„Schreib über Körper“ steht da und… uff. Das Thema ist nicht so einfach, zumal ich hier ja öffentlich schreibe. „Schreib über den Körper eines Freundes oder einer Freundin“ ist der Impuls, aber ich wüsste nicht, was ich da erzählen sollte. Es sind eben Körper. Und die Hirne in den Körpern haben alle immer wieder ihre Probleme damit. Fängt schon bei der Haarstruktur an: Die einen haben schönes, lockiges Haar und wünschen es sich glatt, die anderen haben glattes und möchten lieber Wellen. Meine Freundinnen hatten die unterschiedlichsten Körper und alle waren sie schön – und fühlten es oft nicht.
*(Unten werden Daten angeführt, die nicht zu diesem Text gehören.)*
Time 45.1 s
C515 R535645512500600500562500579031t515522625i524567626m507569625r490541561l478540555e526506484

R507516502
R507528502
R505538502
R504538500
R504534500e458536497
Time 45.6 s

Die beste Zeit für unsere Körper war sicher in der Grundschule, denn da waren es einfach Körper. Und egal, wie sie aussahen, sie konnten die meisten Dinge einfach mitmachen. Ich war immer klein, alles passierte unendlich spät bei mir, aber das war irgendwie auch cool. Ich kam immer überall durch, schlängelte, schlüpfte, wand mich. Meine Freundinnen in der Grundschule sahen alle so ähnlich aus wie ich, nur größer.

Und dann war da A… A war groß und schmal und sie konnte als erste den Bogengang und den Handstandüberschlag. Sie hatte diese Grazie in den Bewegungen, wo wir anderen noch klobig wirkten. Klein, wendig, aber nicht so fließend in dem, was wir taten. Ich fand A toll, bewunderte sie sehr. Sie war eine Trendsetterin, auch wenn wir damals nicht wussten, was das bedeutet.
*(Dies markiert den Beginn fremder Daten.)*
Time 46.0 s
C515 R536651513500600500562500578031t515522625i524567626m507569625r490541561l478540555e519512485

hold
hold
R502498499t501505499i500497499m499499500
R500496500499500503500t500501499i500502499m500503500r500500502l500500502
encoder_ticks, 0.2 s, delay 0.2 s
Am Gymnasium traf ich auf die verschiedensten Körpertypen. Da waren Mädchen, die schon in der 5. Klasse aussahen, als wollten sie mal Frauen werden. Andere hatten durchtrainierte Körper, die behielten sie auch, als sie später Hüften bekamen. Und es gab breitere, fülligere Mädchen und Jungs, die hatten einen schweren Stand, aber ich lernte früh, dass Gewicht und Beweglichkeit sich nicht ausschließen.
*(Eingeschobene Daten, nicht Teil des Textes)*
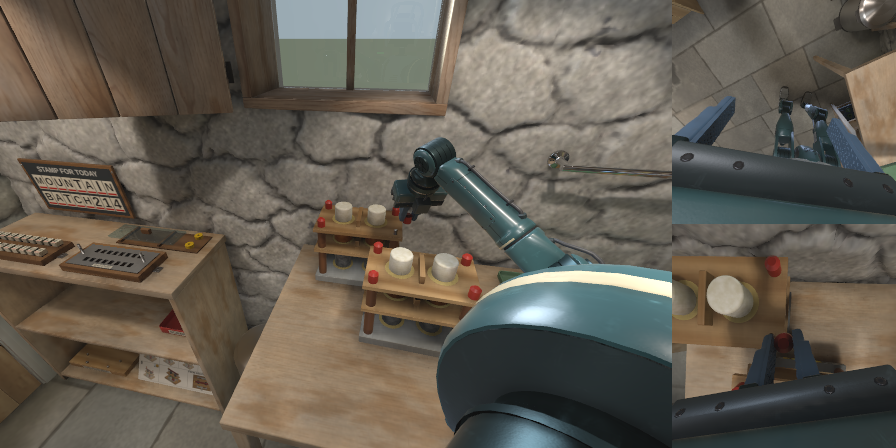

Wenn ich Menschen mag, sind mir ihre Körper meist egal. Dann sind sie einfach schön, was soll man da groß diskutieren oder schreiben? Ich beneidete viele von ihnen um die langen Beine. Denn wenn es was gibt, das ich nicht habe, dann sind es Beine. Und ich weiß nicht, seit wann ich mir das immer und immer wieder anhören durfte.

Hatte ich mal die verrückte Idee, einen Rock zu tragen, dann hieß es von Seiten meiner Mutter: Na ja, du hast halt diese Rollbeine, schmale Knie und Knöchel werden das wohl nicht mehr. Ja, danke, das sitzt. Meine Mutter ist groß, sie hat die langen Beine und sie sah in ihrer Jugend sicher super aus im Rock – gerade in der kurzen Variante. Ich war eben klein, habe zwar irgendwann noch meine 168 cm erreicht, aber mehr auch nicht. Und Beine habe ich immer noch nicht.

Das hat auch Vorteile: Ich kann in kleinen Autos hinten sitzen, ohne mich einzuklemmen. Ich kann ins Theater gehen und sitze immer bequem. Die mit den langen Beinen wissen oft nicht, wohin damit. Und: das, was mir an Beinlänge fehlt, habe ich im Oberkörper. Im Sitzen bin ich also überraschend groß, größer als mancher Exfreund. Für einen von ihnen war das schlimm, er ging nicht gern zu irgendwelchen Anlässen, bei denen viel gesessen wurde. Denn im Stehen sahen wir ja viel „normaler“ aus, da war er deutlich größer als ich.

Normal ist auch ein gutes Stichwort, wenn es um Körper geht. Denn die Bilder von „normal“, mit denen wir gefüttert werden, die machen sie ja erst möglich, diese schlimmen Bewertungen – vor allem auch des eigenen Körpers. Die einen finden ihren Hintern zu groß, die anderen zu klein, der Bauch ist nicht straff, die Schultern nicht breit genug, es gibt immer was zu meckern. Dabei soll der Körper uns doch so gut es geht durchs Leben bringen, wir sollten ihn mögen.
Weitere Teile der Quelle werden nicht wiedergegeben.